Oleh karena itu untuk menarik perhatian orang yang ada dibawahnya, ia melemparkan uang logam di depan temannya. Temennya berhenti bekerja, mengambil uang itu lalu kembali bekerja. Pekerja diatas mencoba lagi, tetapi usahanya yang keduapun memperoleh hasil yang sama.

Tiba-tiba ia mendapat ide. Ia mengambil batu kecil lalu melemparkannya ke arah orang itu. Batu itu tempat mengenai kepada temannya, dan karena merasa sakit, temannya menengadah ke atas. Sekarang pekerja diatas dapat menjatuhkan catatan yang berisi pesannya.

Tuhan kadang-kadang menggunakan cobaan-cobaan ringan untuk membuat kita menengadah kepadaNya. Seringkali Tuhan melimpahkan kita dengan rahmat, tetapi itu tidak cukup untuk membuat kita menengadah kepadaNya. Karena itu agar kita selalu mengingat kepadaNya, Tuhan sering menjatuhkan "batu kecil" kepada kita.
(submitted by M. Ferdiansyag from motivasi net oleh Ir. Andi Muzaki,SH,MT)

7 Keajaiban Dunia

Sekelompok siswa kelas geografi sedang mempelajari "Tujuh Keajaiban Dunia". Pada awal dari pelajaran, mereka diminta untuk membuat daftar apa saja yang mereka pikir merupakan "Tujuh Keajaiban Dunia" saat ini.

Walaupun ada beberapa berebepa ketidak sesuaian, sebagian daftar berisi :

  1. Candi Borobudur
  2. Piramida
  3. Tajmahal
  4. Manara Pisa
  5. Menara Eiffel
  6. Kuil Angkor
  7. Kuil Parthenon

Ketika mengumpulkan daftar pilihan, sang guru memperhatikan seorang pelajar, seorang gadis yang pendiam, yang belum mengumpulkan kertas kerjanya.
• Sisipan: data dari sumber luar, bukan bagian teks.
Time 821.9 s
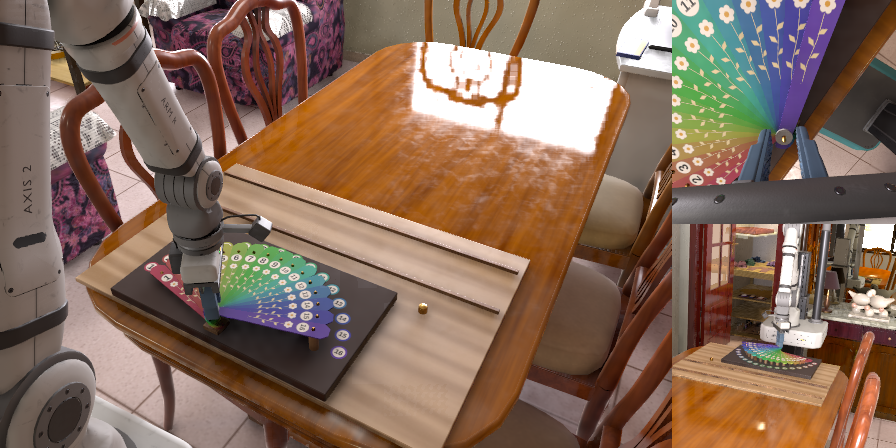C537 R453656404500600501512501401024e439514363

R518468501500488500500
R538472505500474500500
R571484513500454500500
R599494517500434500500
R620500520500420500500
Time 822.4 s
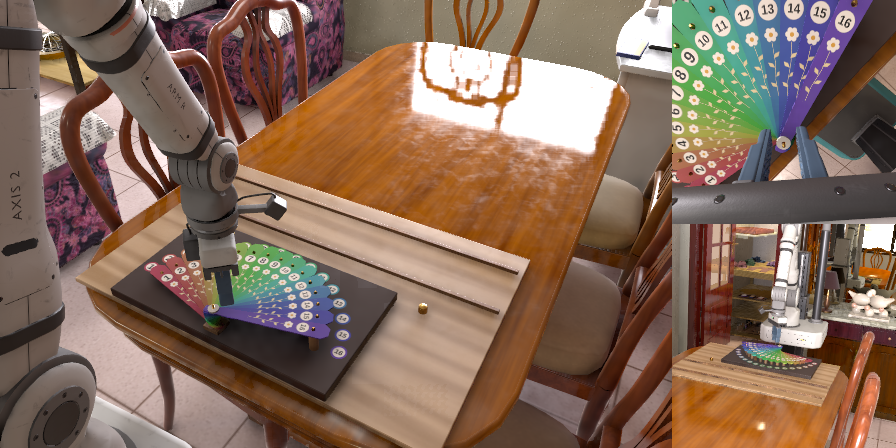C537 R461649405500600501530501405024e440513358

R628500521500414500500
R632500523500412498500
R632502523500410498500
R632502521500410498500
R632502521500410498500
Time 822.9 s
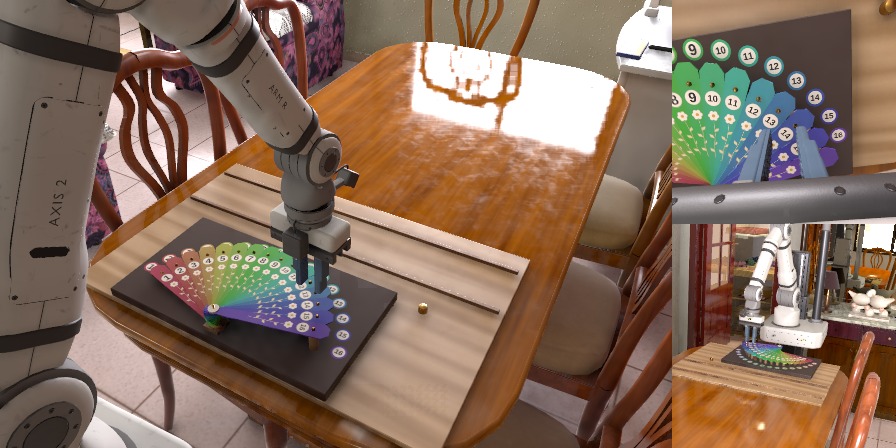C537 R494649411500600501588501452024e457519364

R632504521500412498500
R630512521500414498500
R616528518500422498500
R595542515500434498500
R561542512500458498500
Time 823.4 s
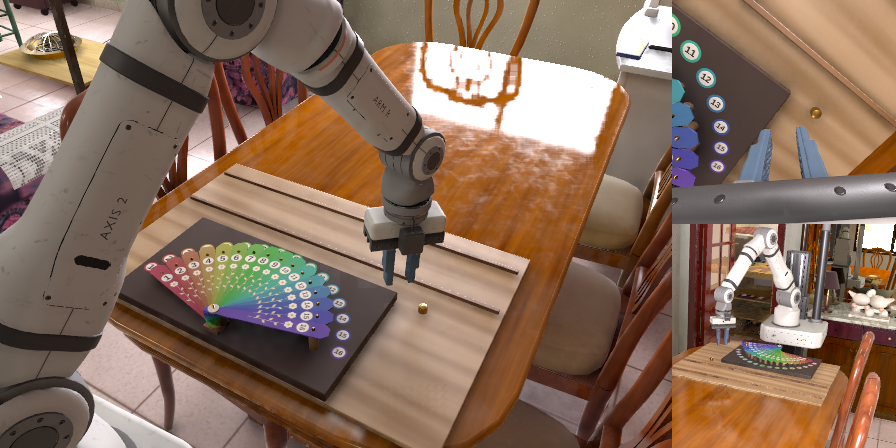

Jadi, sang guru bertanya kepadanya apakah dia mempunyai kesulitan dengan daftarnya.

Gadis pendiam itu menjawab,"Ya, sedikit. Saya tidak bisa memilih karena sangat banyaknya."
Sang guru berkata, katakan pada kami apa yang ada didaftarmu, dan mungkin kami bisa membantu memilihnya.

Gadis itu ragu sejenak, kemudian membaca, "Saya pikir, "Tujuh Keajaiban Dunia" adalah,

  1. Bisa melihat
  2. Bisa mendengar
  3. Bisa menyentuh
  4. Bisa menyayangi.....(Dia ragu sebentar, kemudian melanjutkan...)
  5. Bisa merasakan
  6. Bisa tertawa
  7. Bisa mencintai.

Ruang kelas tersebut sunyi seketika…

Alangkah mudahnya bagi kita untuk melihat ekspoitas manusia dan menyembunyikan "keajaiban". Sementara kita lihat lagi semua yang telah Tuhan karuniakan untuk kita, kita menyebutnya sebagai "biasa".

Semoga kita semua hari ini diingatkan tentang segala hal yang betul-betul ajaib dalam kehidupan kita.